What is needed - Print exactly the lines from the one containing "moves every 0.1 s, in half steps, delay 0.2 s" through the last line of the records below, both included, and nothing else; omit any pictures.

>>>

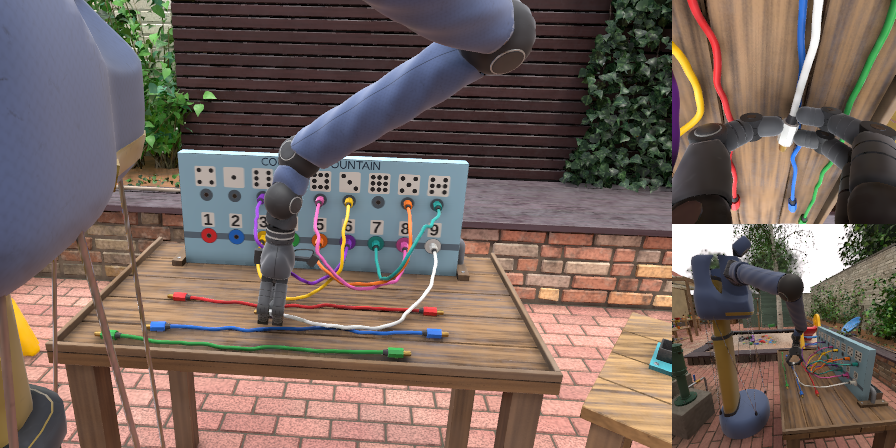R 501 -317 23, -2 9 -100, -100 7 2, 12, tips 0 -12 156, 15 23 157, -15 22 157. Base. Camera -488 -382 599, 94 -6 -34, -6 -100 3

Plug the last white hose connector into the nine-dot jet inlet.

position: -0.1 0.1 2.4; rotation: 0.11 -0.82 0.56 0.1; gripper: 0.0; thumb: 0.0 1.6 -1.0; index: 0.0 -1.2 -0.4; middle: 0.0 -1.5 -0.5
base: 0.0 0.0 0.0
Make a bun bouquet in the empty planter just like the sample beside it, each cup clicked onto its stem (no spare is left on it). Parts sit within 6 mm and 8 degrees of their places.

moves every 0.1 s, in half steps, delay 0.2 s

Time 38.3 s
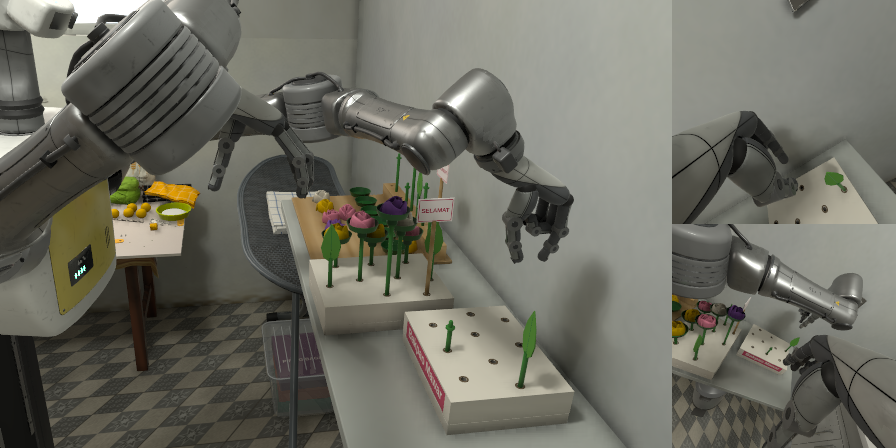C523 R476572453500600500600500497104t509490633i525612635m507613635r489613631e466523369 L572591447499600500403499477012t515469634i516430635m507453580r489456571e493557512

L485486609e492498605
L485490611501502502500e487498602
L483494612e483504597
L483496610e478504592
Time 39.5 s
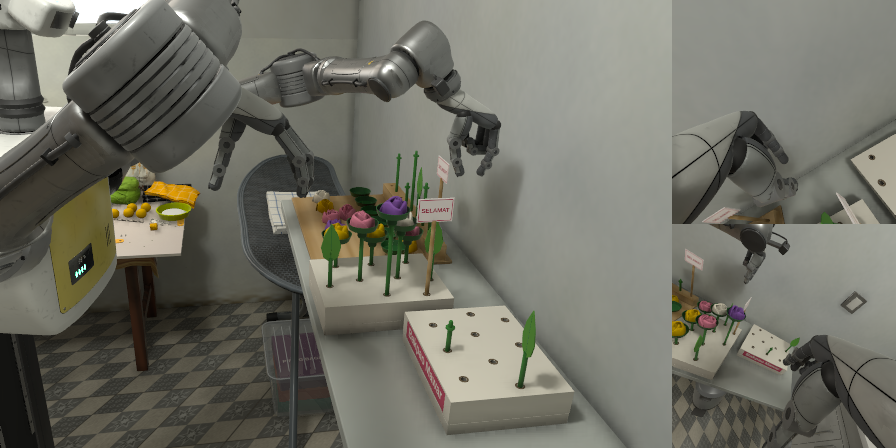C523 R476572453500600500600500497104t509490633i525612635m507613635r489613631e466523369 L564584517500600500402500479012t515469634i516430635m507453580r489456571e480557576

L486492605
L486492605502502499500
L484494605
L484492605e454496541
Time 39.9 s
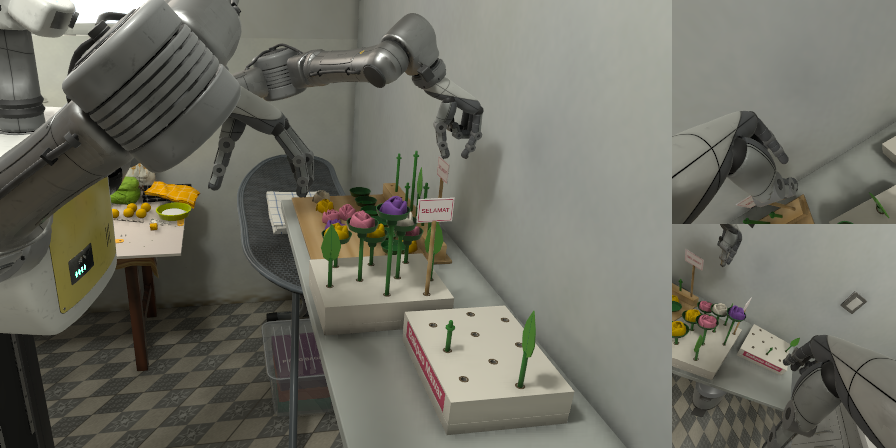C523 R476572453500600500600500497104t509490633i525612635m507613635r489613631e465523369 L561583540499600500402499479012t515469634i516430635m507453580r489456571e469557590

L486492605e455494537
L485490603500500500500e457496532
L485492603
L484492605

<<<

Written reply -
moves every 0.1 s, in half steps, delay 0.2 s

Time 38.3 s
C523 R476572453500600500600500497104t509490633i525612635m507613635r489613631e466523369 L572591447499600500403499477012t515469634i516430635m507453580r489456571e493557512

L485486609e492498605
L485490611501502502500e487498602
L483494612e483504597
L483496610e478504592
Time 39.5 s
C523 R476572453500600500600500497104t509490633i525612635m507613635r489613631e466523369 L564584517500600500402500479012t515469634i516430635m507453580r489456571e480557576

L486492605
L486492605502502499500
L484494605
L484492605e454496541
Time 39.9 s
C523 R476572453500600500600500497104t509490633i525612635m507613635r489613631e465523369 L561583540499600500402499479012t515469634i516430635m507453580r489456571e469557590

L486492605e455494537
L485490603500500500500e457496532
L485492603
L484492605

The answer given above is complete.